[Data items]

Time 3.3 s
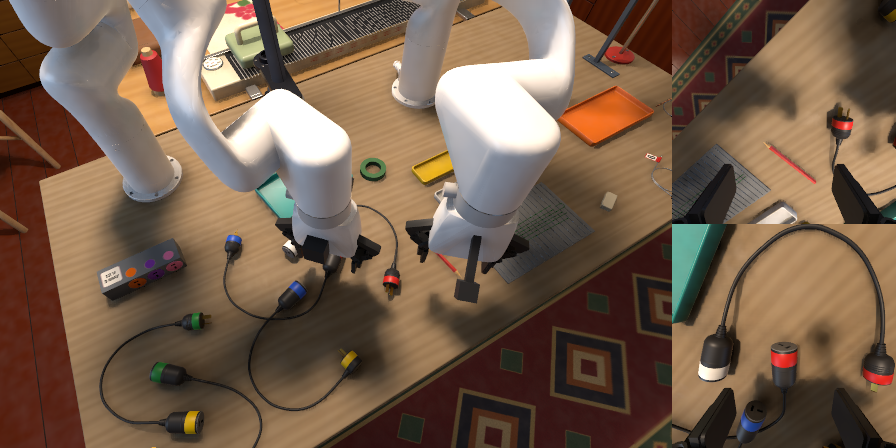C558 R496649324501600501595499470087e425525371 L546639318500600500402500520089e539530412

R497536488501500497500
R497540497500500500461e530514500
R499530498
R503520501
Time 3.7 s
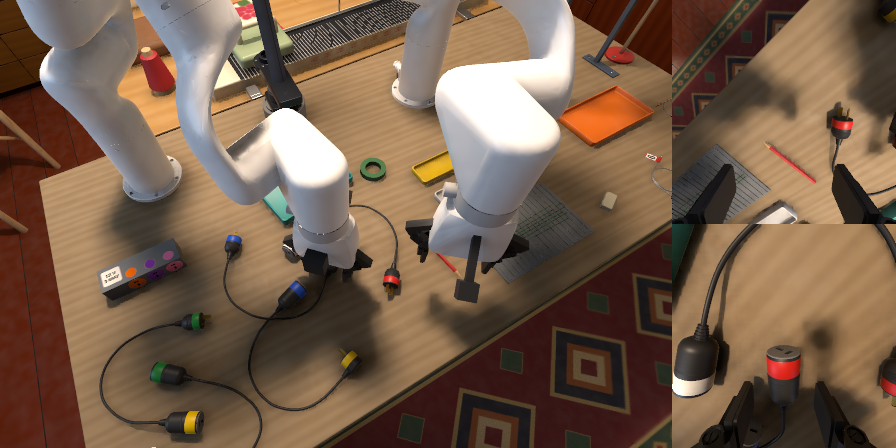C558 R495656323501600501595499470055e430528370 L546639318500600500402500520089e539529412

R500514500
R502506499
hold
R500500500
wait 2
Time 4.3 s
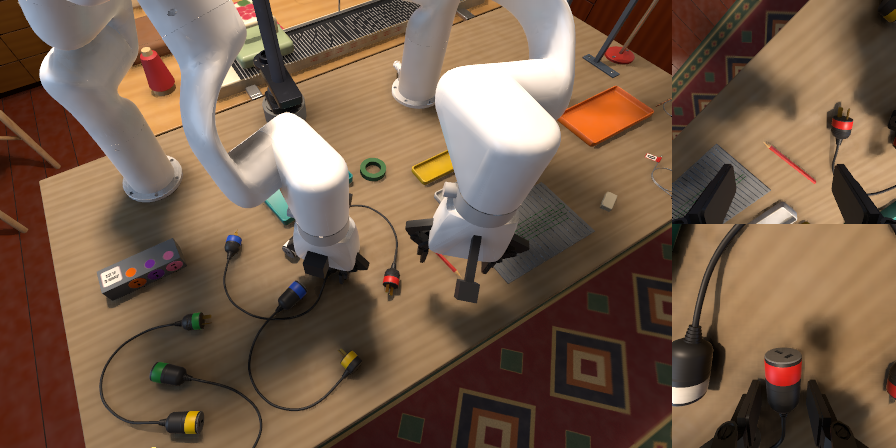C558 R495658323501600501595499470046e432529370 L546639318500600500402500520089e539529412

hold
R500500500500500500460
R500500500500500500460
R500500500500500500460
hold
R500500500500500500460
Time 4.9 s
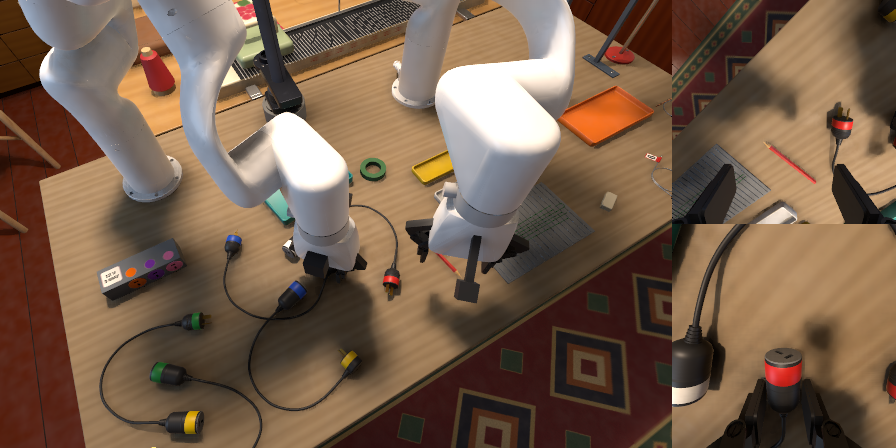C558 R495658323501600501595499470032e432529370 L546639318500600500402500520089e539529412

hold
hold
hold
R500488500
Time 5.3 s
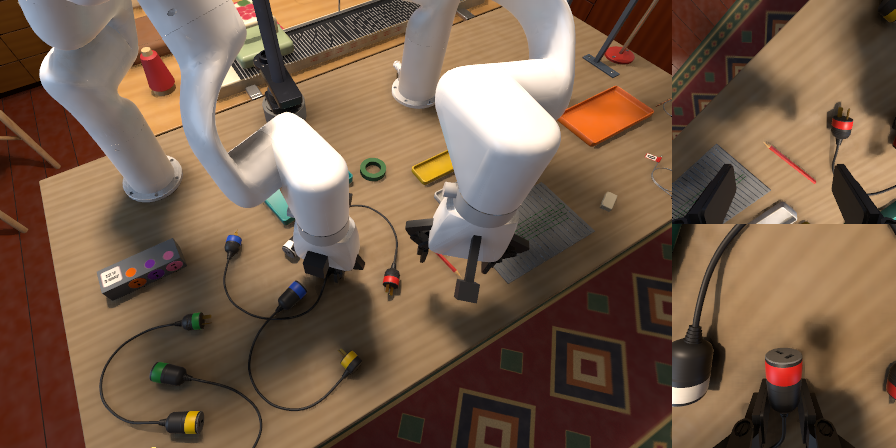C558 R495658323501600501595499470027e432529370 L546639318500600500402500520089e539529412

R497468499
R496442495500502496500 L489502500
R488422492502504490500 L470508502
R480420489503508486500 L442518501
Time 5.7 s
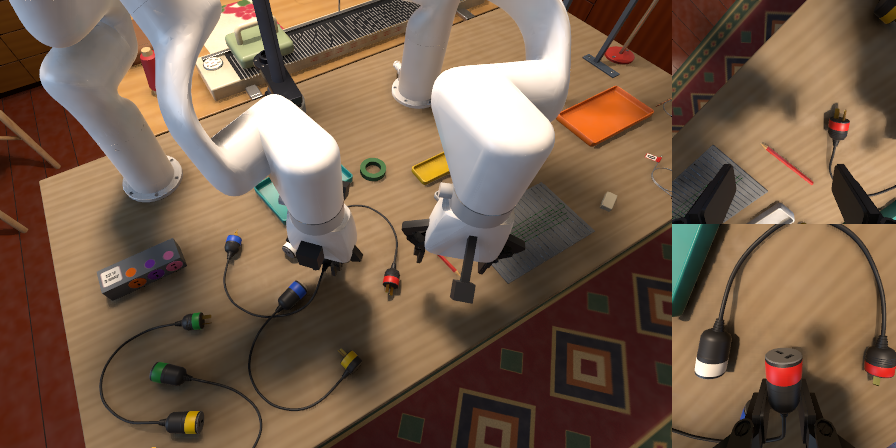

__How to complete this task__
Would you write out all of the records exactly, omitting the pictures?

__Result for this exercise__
Time 3.3 s
C558 R496649324501600501595499470087e425525371 L546639318500600500402500520089e539530412

R497536488501500497500
R497540497500500500461e530514500
R499530498
R503520501
Time 3.7 s
C558 R495656323501600501595499470055e430528370 L546639318500600500402500520089e539529412

R500514500
R502506499
hold
R500500500
wait 2
Time 4.3 s
C558 R495658323501600501595499470046e432529370 L546639318500600500402500520089e539529412

hold
R500500500500500500460
R500500500500500500460
R500500500500500500460
hold
R500500500500500500460
Time 4.9 s
C558 R495658323501600501595499470032e432529370 L546639318500600500402500520089e539529412

hold
hold
hold
R500488500
Time 5.3 s
C558 R495658323501600501595499470027e432529370 L546639318500600500402500520089e539529412

R497468499
R496442495500502496500 L489502500
R488422492502504490500 L470508502
R480420489503508486500 L442518501
Time 5.7 s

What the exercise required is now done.